Making pauses less visible:
- You can use GC.RegisterForFullGCNotification to remove the host that’s expected to have a full GC pause from the load balancer, trigger full GC manually, and add it back.
Wait, but what about invalidations and updates?
Interestingly, one of the most frequent question about Fusion is:
Wait, but how can it scale if it recomputes every output once any of its dependencies changes?
And the answer is actually simpler than it seems:
- Fusion doesn’t recompute anything once something changes. It just invalidates every dependency of what’s changed. But could invalidation alone be costly enough? No:
- Using a dependency (calling a function + creating a single dependency link)
requires
O(1)
time at best (i.e. if its output is already cached). And that’s also a minimum amount of time you spend to call a function if there would be no Fusion at all, which means that dependency tracking is ~ free. - Processing a single invalidation link during the invalidation pass
requires
O(1)
time too, and this happens just once for every link. In other words, invalidations are, basically, free as well!

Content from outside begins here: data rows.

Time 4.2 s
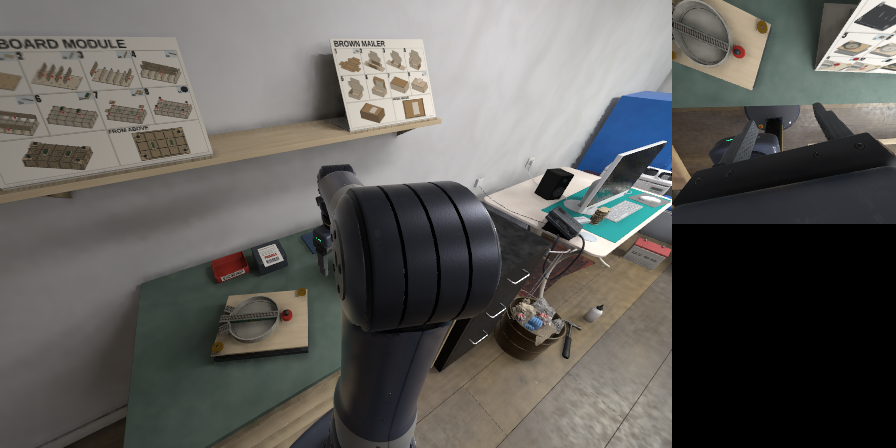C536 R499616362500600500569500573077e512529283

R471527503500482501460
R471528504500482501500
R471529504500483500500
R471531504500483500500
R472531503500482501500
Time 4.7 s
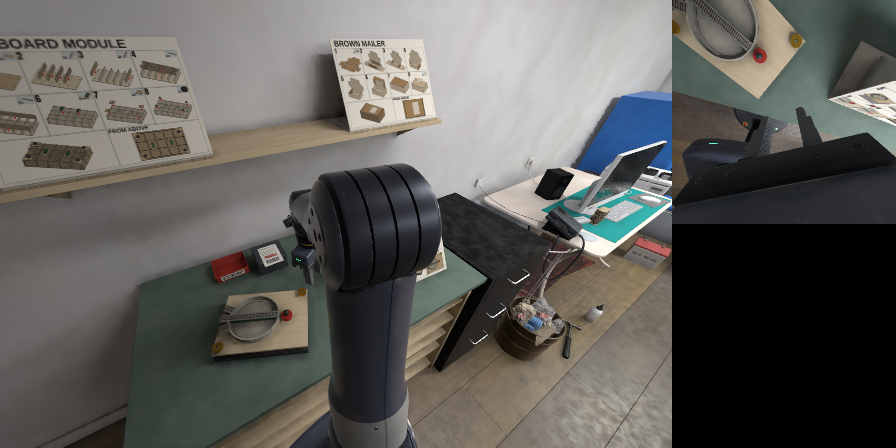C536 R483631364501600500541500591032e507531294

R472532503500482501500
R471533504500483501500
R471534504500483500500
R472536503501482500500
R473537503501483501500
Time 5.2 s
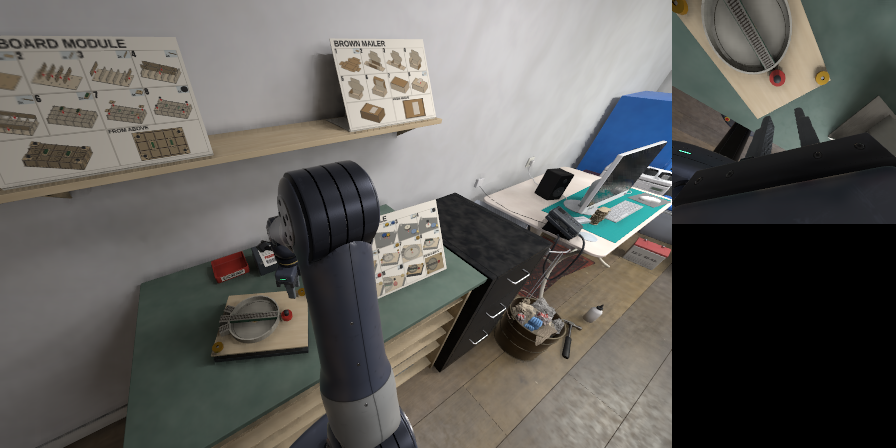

This is why Fusion services should scale at least as well as similar services w/o Fusion. “At least” here means that Fusion certainly makes you to pay a fixed, but much higher cost per every call to provide automatic dependency tracking, caching, etc., plus you should take into account such factors as the amount of RAM your new service will need with a given caching options, and so on. In other words, of course there are details you need to factor in to use it efficiently.
And if you look at its Compute Service Clients, you’ll quickly conclude
all the same statements are equally applicable to them as well -
the only difference is that this O(1)
cost can have a much higher
(but still fixed) absolute value there, because every computation and
invalidation requires an extra network roundtrip there.

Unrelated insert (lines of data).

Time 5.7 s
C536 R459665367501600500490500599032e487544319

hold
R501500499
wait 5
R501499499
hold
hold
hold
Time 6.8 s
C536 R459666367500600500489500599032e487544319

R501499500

Finally, notice that IState – an abstraction that powers most
of UI updates – uses IUpdateDelayer
, which, in fact, controls the
max. possible update rate, and you can change its settings at any time.
So:
- You have all the levers to control the frequency of such updates, and in particular, you can throttle them down on any popular piece of content or when your service experiences high load.

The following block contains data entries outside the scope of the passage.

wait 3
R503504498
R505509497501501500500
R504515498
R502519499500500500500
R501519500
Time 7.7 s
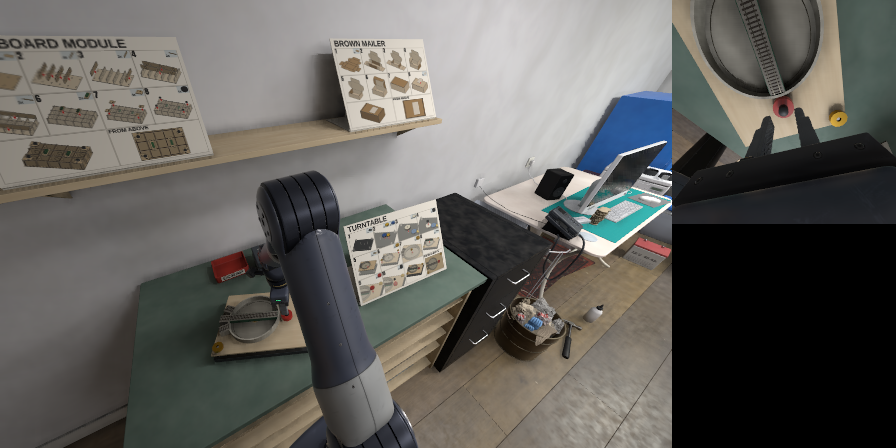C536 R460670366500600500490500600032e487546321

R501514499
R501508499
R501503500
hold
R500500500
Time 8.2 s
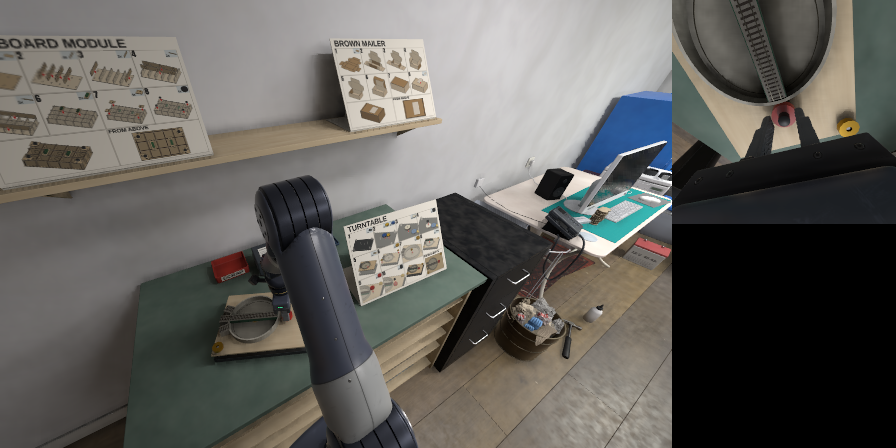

- “Update” rarely triggers actual recomputation - it triggers the recomputation only when it’s the first update request after some change, otherwise it just delivers the cached value.
- And finally, note that recomputations are incremental with Fusion - as with incremental builds, you rarely recompute anything from scratch with Fusion. You recompute just what’s changed.
Of course, this isn’t a complete set of options you have - e.g. you can also trade consistency for performance by delaying invalidations. But the main point is: yes, Fusion-based services scale.